O eixo “Princípios” abrange assuntos como soberania nacional, convergência tecnológica, direito à comunicação, liberdade de expressão, inclusão social, diversidade e regionalização da programação. “Ficou clara a importância de lutar pela contemplação da diversidade local de cada estado e unir forças, mobilizar faculdades e pessoas para lutarmos pelo que temos em comum”, destaca Maria Delma, representante do estado de Goiás.

O eixo “Sistemas” foi definido como aquele conjunto de questões comuns a vários meios e que estruturam o modelo institucional das comunicações no Brasil, incluindo: os órgãos reguladores, a definição da forma de complementaridade entre os sistemas público, privado e estatal, a propriedade dos veículos, as políticas para o conteúdo e a organização da infra-estrutura pela qual são prestados os serviços. Já o eixo “Meios” deve abranger o debate específico sobre cada mídia, como a televisão aberta (dividia entre comerciais e do Campo Público), o rádio, os serviços convergentes de Internet e telecomunicações, a mídia impressa, o cinema e o mercado editorial e fonográfico.

Visando adequar os eixos às especificidades dos processos, os presentes definiram que eles devem ser organizados de maneira diferenciada nas etapas estadual e nacional.  Na primeira, o debate sobre os meios de comunicação será mais acentuado, uma vez que é a porta de entrada mais palpável para as pessoas que deverão participar deste momento.

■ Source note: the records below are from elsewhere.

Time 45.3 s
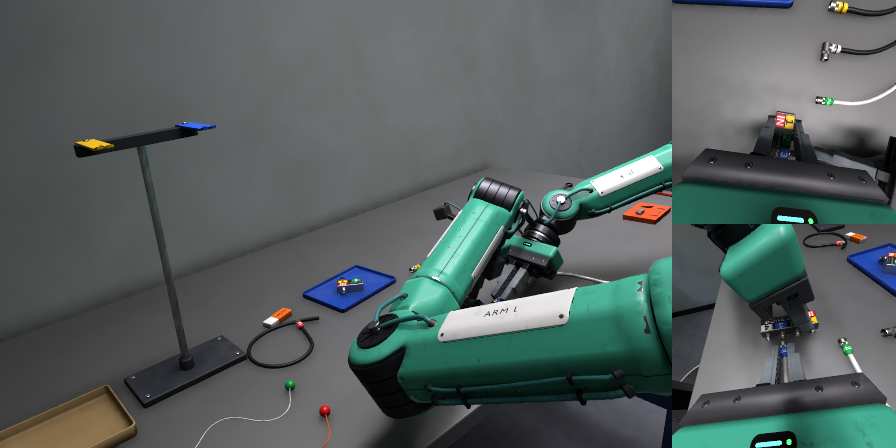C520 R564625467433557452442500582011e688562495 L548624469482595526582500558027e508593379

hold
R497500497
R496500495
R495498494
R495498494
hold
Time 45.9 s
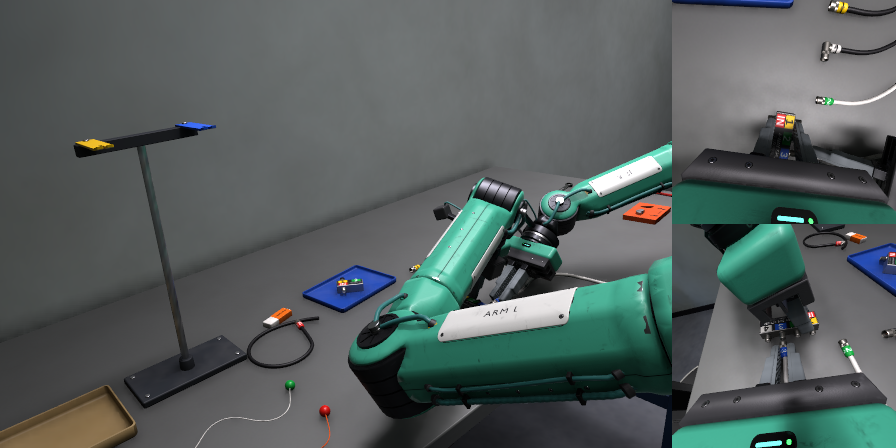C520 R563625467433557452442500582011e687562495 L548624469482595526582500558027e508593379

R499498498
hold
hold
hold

Já na etapa nacional, as propostas elaboradas nos encontros estaduais serão debatidas nos grupos de trabalho sob a ótica da organização da “cadeia produtiva” das atividades de comunicação, incluindo as etapas de produção, distribuição, provimento e consumo e a convergência das mídias e considerando-a a partir dos “diferentes sistemas” (privado, público, estatal) e nos dois regimes de exploração de atividades de telecomunicações (público e privado). 

Mobilização nos estados

Além de concluir a elaboração de sua proposta de temário e metodologia, a plenária também discutiu os desafios à mobilização da sociedade civil, especialmente nos estados. Unidades da Federação como Goiás e Amapá, que ainda dependem de maior envolvimento do governo e da sociedade local, puderam dialogar com aquelas regiões que já têm obtido maior participação. “A plenária foi importantíssima porque não tínhamos uma mobilização aqui em Goiás. Percebemos as dificuldades e necessidade de trabalhar mais para a mobilização”, avaliou Maria Delma, representante da Comissão de Goiás.

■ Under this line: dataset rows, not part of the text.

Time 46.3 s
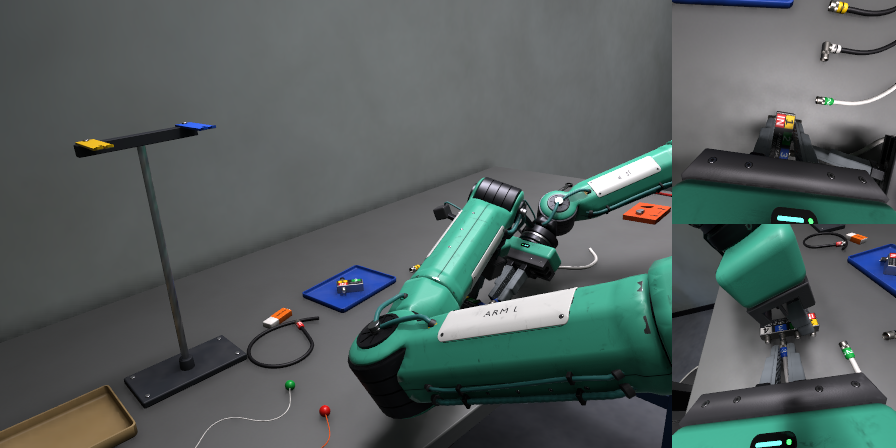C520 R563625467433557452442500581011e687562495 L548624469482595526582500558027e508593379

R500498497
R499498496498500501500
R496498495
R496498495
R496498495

Na opinião de Marco Antônio, da comissão do Paraná, a principal tarefa das comissões é aprofundar o diálogo com a população. “O desafio é ir para rua, estar no dia-a-dia, por exemplo, tentar trazer para a realidade local das pessoas os assuntos que dizem respeito ao direito da comunicação, acesso aos meios e junto a isso realizar ato de conscientização”, defende.

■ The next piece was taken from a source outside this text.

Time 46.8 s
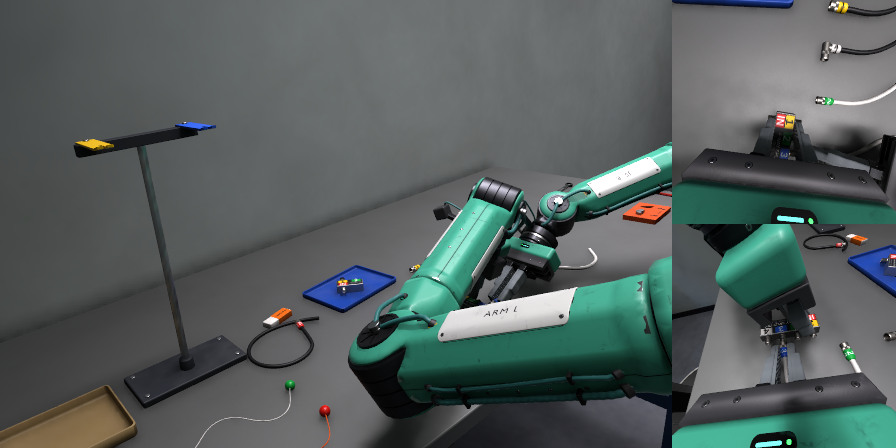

Para Carolina Ribeiro, do Intervozes e da comissão do Distrito Federal, uma forma de ampliar o debate seria através do envolvimento com outros espaços de discussão. “A Fenajufe [Federação Nacional dos Servidores do Judiciário Federal e Ministério Público da União], por exemplo, vai fazer um encontro agora em Manaus, um evento setorial, mas que vai contar com a participação das comissões nacional e estadual. Esses são espaços importantes para articulação de todos s setores”, informa.

Luta por recursos

Em relação à diminuição do orçamento destinado à Conferência de 8,2 milhões para 1,6 milhão de reais, as comissões aprovaram manifesto alertando para os riscos à realização do processo, que será entregue ao governo federal. “Este corte desestimula um pouco porque pode dificultar a participação de representantes e pessoas do interior nas entidades. Mas, acredito que articulação tem que ser de diálogo com o governo”, assegura Ilma Bittencourt, membro da comissão pró-conferência do Pará.

Márcio Araújo, da Comissão Nacional dos Direitos Humanos, pensa que manter o corte seria um prejuízo grave.“Ele pode representar uma limitação. Porém, acredito que vai ser reestabelecido pelo presidente da república e Ministério das Comunicações”, espera.